DARWIN has been created to meet these challenges and help LinkedIn's data scientists and AI engineers, business analysts, metrics developers who generate and publish metrics using LinkedIn’s Unified Metrics Platform (UMP), and data developers.
Additionally, DARWIN needed to fulfil data the need for visualisation, training and insights, so largely these were essential elements that were introduced in DARWIN:
DARWIN also includes code support like an IDE, with support for several languages and committing code directly to the project repositories. With LinkedIn’s ethos of providing trusted solutions, DARWIN gives secure and compliant access to the hosted platform.
"A key principle we decided to abide by was to leverage open-source projects and contribute to the open-source community while keeping the platform extensible for accommodating rapid innovations in this space. Some of the key open source technologies we chose were JupyterHub, Kubernetes, and Docker," states the LinkedIn blog.
DARWIN: One-stop shop for data platforms
LinkedIn datasets can be queried using DARWIN on several engines by users who have direct access to HDFS data, valid when using platforms like Tensorflow. Further, Python, R, Scala, or Spark SQL can use Spark
The underpinnings of the DARWIN platform
Darwin was able to be scaled to accommodate an expanding team of users who will be studying LinkedIn data with the help of Kubernetes.
Docker images provide extensibility
Darwin helps different teams and users to build and innovate on top of different libraries and apps with the help of Docker, making DARWIN a “Bring Your Own Application” (BYOA) environment.

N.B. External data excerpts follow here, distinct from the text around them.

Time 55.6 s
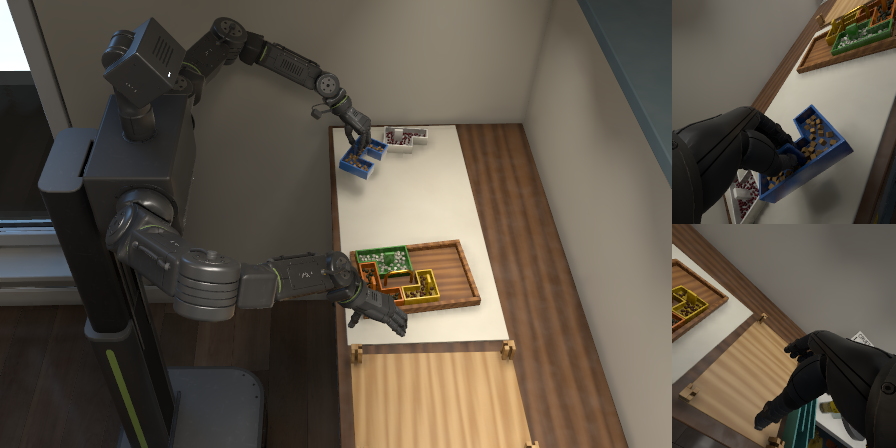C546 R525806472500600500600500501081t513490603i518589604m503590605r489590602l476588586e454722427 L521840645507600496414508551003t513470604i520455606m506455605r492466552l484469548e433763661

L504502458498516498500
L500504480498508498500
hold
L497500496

DARWIN has also integrated Greykite - a forecasting library - that helps with input data visualization, model parameterization, and forecast visualization/interpretation which users can access using Jupyter Notebook
Fine-grained access control is used to control access to DARWIN resources, preventing any unwanted access.

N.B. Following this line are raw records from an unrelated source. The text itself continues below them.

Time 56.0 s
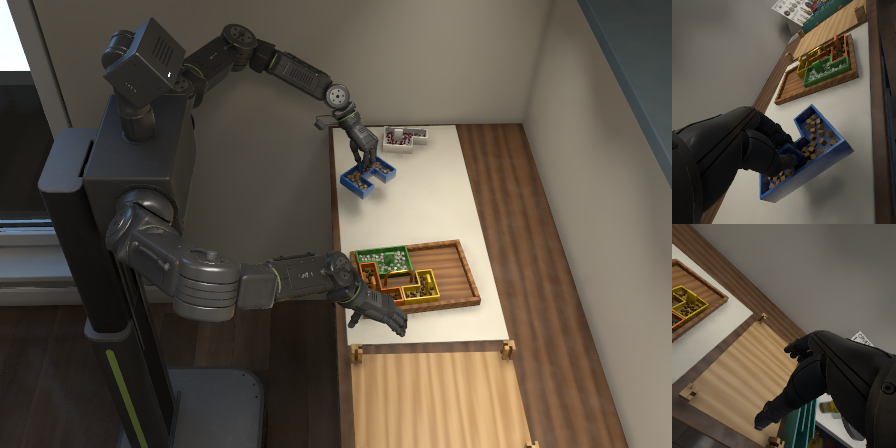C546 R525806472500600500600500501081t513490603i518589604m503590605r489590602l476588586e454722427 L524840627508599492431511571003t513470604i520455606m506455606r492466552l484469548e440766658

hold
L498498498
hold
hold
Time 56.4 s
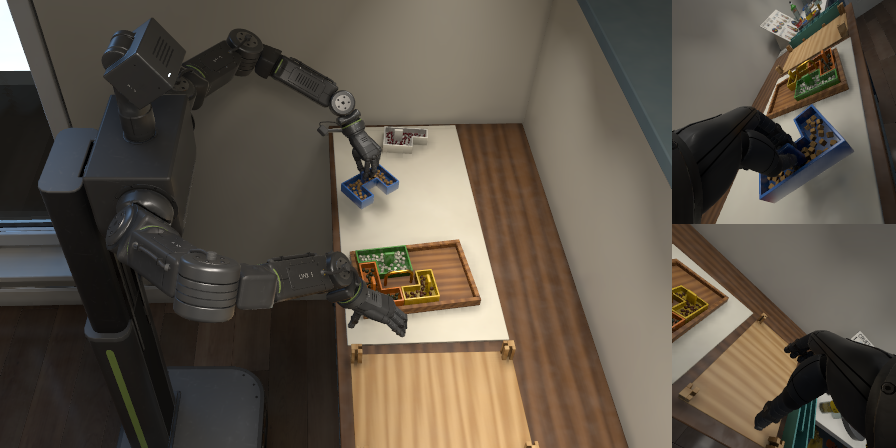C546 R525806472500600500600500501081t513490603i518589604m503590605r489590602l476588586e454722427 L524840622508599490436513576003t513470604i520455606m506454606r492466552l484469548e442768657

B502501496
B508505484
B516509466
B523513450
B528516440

"DARWIN was designed to act as a means for accessing and sharing knowledge amongst users to enhance collaboration and learning. We envisaged DARWIN to be the one-stop place for all the knowledge related to working with data, without having to leave the platform, be it accessing data, understanding it, analyzing it, finding references to build context, or generating reports. Next, we cover some of the work we have done towards achieving this vision," states the blog.
In addition, DARWIN enables search and discovery of metadata with the support of DataHub, allows users to share resources with other users to encourage collaborations, provide storage services and platform services that manage DARWIN's resource metadata. Lastly, DARWIN uses React.js heavily by building React-based JupyterLab extensions for supporting the frontend of most of our features. React.js, with its vibrant community, rich plugin support, and excellent performance, has become the framework of choice for DARWIN.

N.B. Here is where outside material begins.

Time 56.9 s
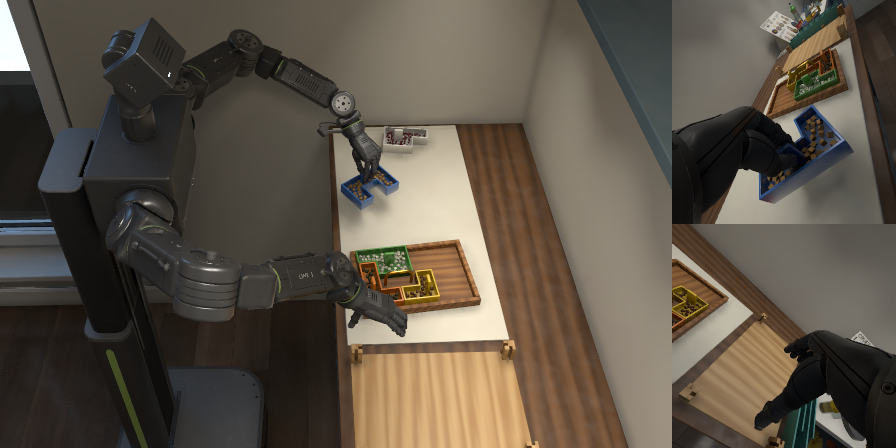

The key features that set DARWIN apart to particularly cater to different personas are that it supports all languages like various languages, including Python, SQL, R, and Scala for Spark, that is used by LinkedIn's data scientists and AI engineers. The multi-lingually supported capabilities of DARWIN known as Intellisense is short for capabilities such as code completion, doc help, and function signatures, which are some of the most important features in an IDE. DARWIN also features SQL workbooks for citizen data scientists, business analysts, or anyone comfortable working with SQL.
There are several other features that make DARWIN a one-stop solution for AI engineers, and data analysts at LinkedIn but these are only the beginning. "Our goal is that the DARWIN platform continues to evolve to best meet the growing (and changing) needs of our users," concluded the blog.